CS194-26 Project 4A: Image Warping and Mosaicing

Matthew Tang

Part 1: Shoot and digitize pictures

The first step was to take pictures. I used my iPhone7 to take the photos, trying my best to only rotate the angle and not translate the reference point (to be able to accurately reconstruct the homographies later). I took photos for 3 sets of panoramas.

Campanile

Soda Hall Entrance*

Apartment Hall*


* Note: soda hall and apartment images displayed are compressed to fit the 25MB max size for upload utility

Part 2: Recover Homographies

We will need to compute a homography to warp the photos to be able to stitch them together. I chose to do an inverse warp to avoid aliasing problems (using similar interpolation code to proj3). We can fix the bottom right element of H to be 1 (the scale factor) and solve for the rest of the parameters. Although 4 points uniquely identify a homography, I chose to take more than 4 points, resulting in an overconstrained system to reduce the effects of error in point selection. For this reason, I solved for the H matrix using least squares using the following formula*:

* credit to this website for the derivation.

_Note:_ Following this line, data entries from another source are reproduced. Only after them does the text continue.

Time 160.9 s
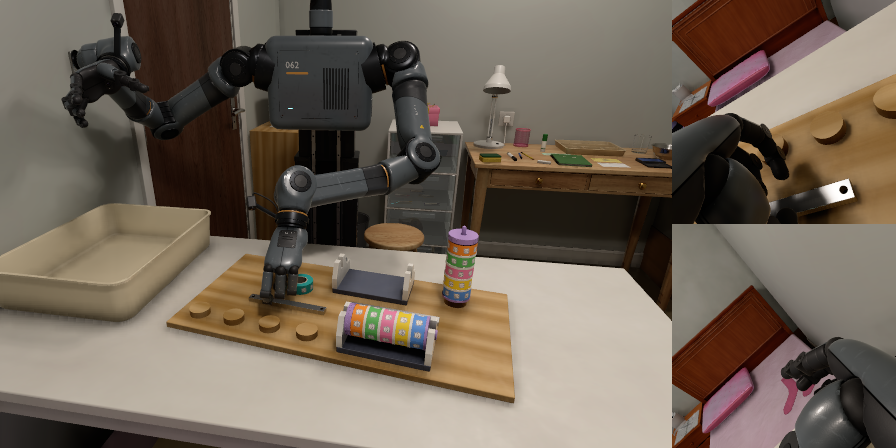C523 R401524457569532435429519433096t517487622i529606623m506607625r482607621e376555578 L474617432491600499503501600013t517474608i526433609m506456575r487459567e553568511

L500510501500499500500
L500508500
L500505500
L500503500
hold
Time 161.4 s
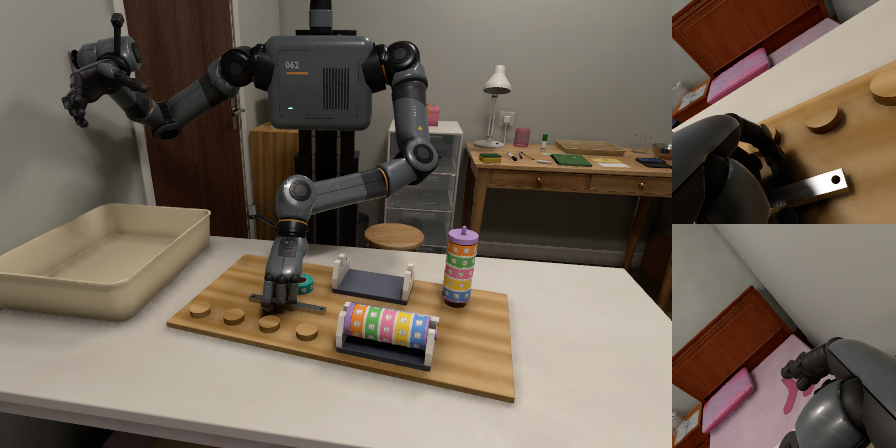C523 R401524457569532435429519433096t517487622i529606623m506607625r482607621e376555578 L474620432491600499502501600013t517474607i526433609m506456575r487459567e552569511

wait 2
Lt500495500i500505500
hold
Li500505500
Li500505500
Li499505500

To more accurately choose points, I zoomed in and selected them in Photoshop.

Part 3: Warp the Images

Now that I had a homography matrix H, I could warp the photos. To stitch 2 photos together, I would inverse warp the second one (on the right) to the first one (on the left). For an arbitrary number of photos n, I would finish the process of stitching the first n - 1 photos together, and then stitch that result with the nth photo.

Part 4: Image Rectification

As an aside, we now have the tools to rectify images. That is, given an image of an object (taken at an angle) that we have outside knowledge to be rectangular, we can warp the image to be rectangular.

Painting 1 (Original)

Painting 1 (Rectified)

Painting 2 (Original)

Painting 2 (Rectified)

Part 5: Blend the images into a mosaic

Now that we have the images warped, we want to stitch them together. An easy way to do this is to select the left image to be the shared canvas. The right image will have precomputed left padding since I am doing an inverse warp of points to the left image. I add right padding on the left image to make the two images the same size. Then I create a mask and do laplacian blending (code taken from proj2).

Campanile Mask

Campanile Image 1 (Padded)

Campanile Image 2 (Warped, Padded)

Campanile Panorama


This panorama looks pretty good. You can see a slight seam in the sky since unfortunately the exposure/camera settings seems to have changed between photos.

Soda Mask

Soda Image 1 (Padded)

Soda Image 2 (Warped, Padded)

Soda Panorama


This panorama looks good too. The seam is a little more obvious this time unfortunately due to different exposure/camera settings (sigh "idiot cameras")

Apartment Mask

Apartment Image 1 (Padded)

Apartment Image 2 (Warped, Padded)

Apartment Panorama


This panorama looks good too. Seam is less visible than the other indoor one.

The coolest important thing I learned from this project was accomplishing my homography and warping without for looping over pixels. I forced myself to think in terms of vectorized functions and use numpy functions to efficiently code.